What do fellow sysadmins do with regards to alert emails. Our system is let all the systems email the one address. It's hoped between the 3 senior admins we'll catch important stuff. But these days it's become very noisy and with staff shortages this week some issues have been over looked, causing a short outage.

Do you have elaborate email filters? Fancy triaging systems? Does every alert open a ticket?

#sysadmin #alerts #email #thesystemisdown #spidermanpointingmeme

@gnuplusmatt If alerts aren't actionable, shut them off. Otherwise, alert fatigue (yes, that's a thing, research it) will make sure that alerts will not be taken seriously enough in general.

@monospace we do have a lot of alerts that don't need action, classifying these better is probably the first task.

Alert Fatigue is probably a very accurate description, I'll look it up

@gnuplusmatt Yes, classifying those alerts and minimizing the amount of attention they take from you is a great first step. It might feel tedious, but it's a "once in a while tedious", as opposed to the "every day tedious" you're experiencing now.

I've been on call since I started my web hosting business in 2010. I can share lots more of my experience if you're interested.

@gnuplusmatt

There are three email addresses for production: alert, warn, and routine.

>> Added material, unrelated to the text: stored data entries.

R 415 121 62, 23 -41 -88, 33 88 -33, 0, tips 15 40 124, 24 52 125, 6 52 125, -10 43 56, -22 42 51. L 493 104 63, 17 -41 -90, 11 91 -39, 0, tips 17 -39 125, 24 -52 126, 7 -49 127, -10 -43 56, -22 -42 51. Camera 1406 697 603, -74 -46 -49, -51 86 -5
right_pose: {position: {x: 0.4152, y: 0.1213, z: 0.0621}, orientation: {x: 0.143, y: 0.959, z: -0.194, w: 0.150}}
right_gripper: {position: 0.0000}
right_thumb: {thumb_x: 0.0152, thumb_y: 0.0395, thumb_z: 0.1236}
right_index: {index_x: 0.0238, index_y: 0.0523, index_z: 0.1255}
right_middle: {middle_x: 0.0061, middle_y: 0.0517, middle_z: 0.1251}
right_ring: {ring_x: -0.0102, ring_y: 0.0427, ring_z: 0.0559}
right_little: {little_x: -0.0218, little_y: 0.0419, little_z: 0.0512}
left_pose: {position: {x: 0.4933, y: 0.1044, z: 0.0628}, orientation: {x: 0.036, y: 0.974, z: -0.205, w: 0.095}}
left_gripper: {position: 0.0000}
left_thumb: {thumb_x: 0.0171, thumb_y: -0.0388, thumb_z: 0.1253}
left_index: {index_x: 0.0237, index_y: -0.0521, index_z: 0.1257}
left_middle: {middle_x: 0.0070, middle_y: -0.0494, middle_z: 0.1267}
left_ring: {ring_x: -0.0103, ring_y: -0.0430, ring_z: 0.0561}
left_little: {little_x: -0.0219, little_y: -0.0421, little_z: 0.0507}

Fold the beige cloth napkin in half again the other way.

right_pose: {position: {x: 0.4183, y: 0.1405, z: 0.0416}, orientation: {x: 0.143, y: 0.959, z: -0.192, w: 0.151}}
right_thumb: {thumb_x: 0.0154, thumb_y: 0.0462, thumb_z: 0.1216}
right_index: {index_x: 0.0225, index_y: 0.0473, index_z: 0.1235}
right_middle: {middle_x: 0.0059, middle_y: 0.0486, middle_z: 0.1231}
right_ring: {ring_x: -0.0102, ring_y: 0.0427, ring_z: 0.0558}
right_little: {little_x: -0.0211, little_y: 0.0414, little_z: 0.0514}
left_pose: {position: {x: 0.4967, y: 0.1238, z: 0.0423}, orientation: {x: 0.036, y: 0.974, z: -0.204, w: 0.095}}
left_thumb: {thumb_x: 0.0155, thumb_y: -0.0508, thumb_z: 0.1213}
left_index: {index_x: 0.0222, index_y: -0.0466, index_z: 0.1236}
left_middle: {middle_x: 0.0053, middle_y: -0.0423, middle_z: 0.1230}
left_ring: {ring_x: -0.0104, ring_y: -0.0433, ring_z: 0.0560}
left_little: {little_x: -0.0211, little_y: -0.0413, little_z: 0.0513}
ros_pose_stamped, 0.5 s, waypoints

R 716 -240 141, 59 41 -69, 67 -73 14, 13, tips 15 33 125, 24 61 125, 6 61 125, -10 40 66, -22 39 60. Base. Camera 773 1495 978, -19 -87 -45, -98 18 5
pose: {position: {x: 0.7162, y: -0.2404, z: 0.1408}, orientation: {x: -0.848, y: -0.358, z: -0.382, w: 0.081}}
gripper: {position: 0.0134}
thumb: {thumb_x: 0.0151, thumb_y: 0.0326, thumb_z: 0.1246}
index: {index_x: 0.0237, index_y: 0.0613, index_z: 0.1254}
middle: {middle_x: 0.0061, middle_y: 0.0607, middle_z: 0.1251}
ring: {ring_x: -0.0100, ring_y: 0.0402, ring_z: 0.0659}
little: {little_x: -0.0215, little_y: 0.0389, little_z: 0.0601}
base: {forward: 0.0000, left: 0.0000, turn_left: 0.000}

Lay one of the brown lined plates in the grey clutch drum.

Alert opens a ticket and makes the duty pager go off. Routine goes straight to a folder that nobody reads unless they are looking for evidence that something went right. Warning goes to sysadmins' email but does not set off a pager.

If it goes to alert, it had better be important enough to wake someone up. If the ticket resolution is "this didn't need to wake anyone", the next ticket is to demote that particular condition.

If it goes to warn, it must be actionable, but not so urgent that it can't be handled the next business day. Warn-level email does not generate a ticket automatically.

Dev and test systems are not allowed to generate alert mail. Internal systems only get to generate alert mail if it is urgent to cure the issue before most employees start their work day.

Does that help? Happy to talk this and similar things over, if you'd like.

@dashdsrdash we don't have official on call, but I like the different addresses for different classification idea.

@gnuplusmatt

Pretty much everything can send email, so it's relatively easy to decide for each process what issues are routine, warnings or alerts. Everyone involved should know that they can argue for a change -- or if you don't do formal change management, can get rough consensus.

Monitoring issues often need to be customized per-system: 96% filesystem usage can be a deadly fix-immediately problem on one system, and also a boring buy-new-disks-next-month problem on another.

@gnuplusmatt The biggest thing I've learned is that the "send it to a slack channel or email and hope someone sees it" alerting method breaks down over time. Alert fatigue, missed alerts while everyone is asleep, and team members becoming resentful of perceived (or real) uneven distribution of responses are major risks. I've found that a dedicated on-call rotation solves so many of these problems. The biggest thing, in general, is making sure that every alert has one single owner the second it's generated. We've all sat and stared and played chicken with our teammates not wanting to respond to a Slack message or notification. That can't happen if the alert automatically gets assigned to one single human. I've only used Pager Duty for this purpose, but there are lots of services that can handle it for you.
@gnuplusmatt I always try to use a unique alias address for the given system, even if it points to the same distro group. this allows for easier identification and filtering.
@gnuplusmatt Alerts that require no response don’t get generated.
Alerts that are informational include a hashtag so they can all be easily filtered to an archive folder and referred to later if ever needed.
Alerts that need non-urgent action generate a ticket with an appropriate priority.
Alerts needing immediate action trigger a call to the oncall person.